Decentralized Adaptive NN Output-Feedback Fault Compensation Control of Nonlinear Switched Large-Scale Systems With Actuator Dead-Zones

Abstract

The problem of adaptive decentralized fault-tolerant control is investigated in this paper for the pure-feedback nonlinear switched large-scale systems. The considered systems possess the unknown compounded nonlinearities (unknown nonlinear functions, unknown interconnected terms, unknown nonlinear function faults, and unknown actuator dead-zone nonlinearity). The radial basis function neural networks are utilized for identifying the unknown compounded nonlinear functions so that the problems of unknown nonlinearities can be solved.
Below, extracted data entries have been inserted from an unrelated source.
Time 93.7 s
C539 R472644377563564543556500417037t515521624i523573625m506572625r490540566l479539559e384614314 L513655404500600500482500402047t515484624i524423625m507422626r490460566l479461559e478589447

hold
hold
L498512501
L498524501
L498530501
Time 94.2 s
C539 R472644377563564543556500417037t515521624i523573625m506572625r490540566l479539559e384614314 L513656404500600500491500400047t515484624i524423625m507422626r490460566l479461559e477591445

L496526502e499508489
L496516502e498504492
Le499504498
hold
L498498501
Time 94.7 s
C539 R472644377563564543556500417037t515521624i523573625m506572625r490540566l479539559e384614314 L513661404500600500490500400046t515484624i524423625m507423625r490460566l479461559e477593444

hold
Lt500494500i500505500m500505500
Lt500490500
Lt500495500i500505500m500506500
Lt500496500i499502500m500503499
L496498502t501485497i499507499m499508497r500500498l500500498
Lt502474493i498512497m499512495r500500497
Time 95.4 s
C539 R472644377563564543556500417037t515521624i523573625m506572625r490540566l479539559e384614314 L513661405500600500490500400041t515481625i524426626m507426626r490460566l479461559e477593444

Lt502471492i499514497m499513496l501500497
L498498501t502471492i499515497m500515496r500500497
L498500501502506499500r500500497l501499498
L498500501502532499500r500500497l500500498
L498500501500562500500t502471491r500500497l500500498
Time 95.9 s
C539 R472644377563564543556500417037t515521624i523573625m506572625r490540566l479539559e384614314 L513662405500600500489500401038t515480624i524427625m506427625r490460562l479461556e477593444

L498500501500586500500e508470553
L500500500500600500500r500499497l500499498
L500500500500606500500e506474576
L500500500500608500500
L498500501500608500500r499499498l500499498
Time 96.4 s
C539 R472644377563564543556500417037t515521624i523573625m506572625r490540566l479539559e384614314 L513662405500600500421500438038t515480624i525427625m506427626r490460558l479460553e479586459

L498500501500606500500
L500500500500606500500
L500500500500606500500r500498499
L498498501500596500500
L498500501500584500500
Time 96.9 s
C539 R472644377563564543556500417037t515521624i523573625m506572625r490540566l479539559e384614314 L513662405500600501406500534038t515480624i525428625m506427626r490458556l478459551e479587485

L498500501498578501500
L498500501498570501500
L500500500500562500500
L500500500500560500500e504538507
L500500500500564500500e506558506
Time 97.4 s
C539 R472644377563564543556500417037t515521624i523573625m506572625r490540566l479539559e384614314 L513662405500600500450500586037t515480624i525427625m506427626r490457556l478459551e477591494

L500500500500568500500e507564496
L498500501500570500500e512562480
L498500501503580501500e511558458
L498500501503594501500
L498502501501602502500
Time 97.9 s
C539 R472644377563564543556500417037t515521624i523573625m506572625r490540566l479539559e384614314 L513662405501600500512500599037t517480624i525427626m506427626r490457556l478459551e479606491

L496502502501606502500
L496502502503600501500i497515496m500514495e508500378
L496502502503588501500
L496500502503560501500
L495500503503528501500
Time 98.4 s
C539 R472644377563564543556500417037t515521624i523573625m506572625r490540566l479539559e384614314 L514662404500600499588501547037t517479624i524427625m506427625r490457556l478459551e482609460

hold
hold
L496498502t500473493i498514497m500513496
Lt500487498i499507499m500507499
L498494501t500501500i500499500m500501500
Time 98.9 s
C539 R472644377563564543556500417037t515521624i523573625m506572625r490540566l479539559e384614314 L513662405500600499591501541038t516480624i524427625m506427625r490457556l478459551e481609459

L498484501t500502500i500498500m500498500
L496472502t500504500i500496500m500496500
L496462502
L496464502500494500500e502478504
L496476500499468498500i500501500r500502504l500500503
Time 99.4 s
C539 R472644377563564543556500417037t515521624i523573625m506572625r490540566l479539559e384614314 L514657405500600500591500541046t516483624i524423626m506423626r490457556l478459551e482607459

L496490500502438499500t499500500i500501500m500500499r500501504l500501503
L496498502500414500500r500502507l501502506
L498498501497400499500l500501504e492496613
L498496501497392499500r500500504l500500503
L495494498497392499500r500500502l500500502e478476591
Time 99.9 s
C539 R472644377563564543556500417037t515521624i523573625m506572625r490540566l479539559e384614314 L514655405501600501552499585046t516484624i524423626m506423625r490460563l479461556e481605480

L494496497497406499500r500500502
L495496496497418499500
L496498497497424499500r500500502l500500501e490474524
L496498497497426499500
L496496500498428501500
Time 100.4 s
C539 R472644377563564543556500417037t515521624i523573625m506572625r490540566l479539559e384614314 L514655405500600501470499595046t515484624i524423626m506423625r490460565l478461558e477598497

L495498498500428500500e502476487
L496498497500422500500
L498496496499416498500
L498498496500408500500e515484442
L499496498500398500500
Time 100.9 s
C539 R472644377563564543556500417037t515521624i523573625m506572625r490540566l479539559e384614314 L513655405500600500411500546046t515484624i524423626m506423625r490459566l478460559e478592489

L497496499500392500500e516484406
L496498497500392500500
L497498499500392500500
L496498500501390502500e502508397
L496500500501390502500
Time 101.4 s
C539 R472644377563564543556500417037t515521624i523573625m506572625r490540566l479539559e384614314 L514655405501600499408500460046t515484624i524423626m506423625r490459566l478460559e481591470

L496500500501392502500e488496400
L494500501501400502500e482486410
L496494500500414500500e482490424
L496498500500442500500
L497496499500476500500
A switched neural networks ${k}$ -filter observer is constructed to estimate the unmeasurable states, deal with the unknown actuator dead-zone nonlinearity and compensate the nonlinear function faults simultaneously. Then, by combining the average dwell time theory, adaptive decentralized control method, and under the framework of backstepping design, an adaptive output-feedback fault compensation control method is presented. Under the certain assumptions, the stability of the closed-loop system is proved by use of Lyapunov function stability theory. Finally, the applicability of the proposed controller is well carried out by a double-inverted-pendulums simulation example.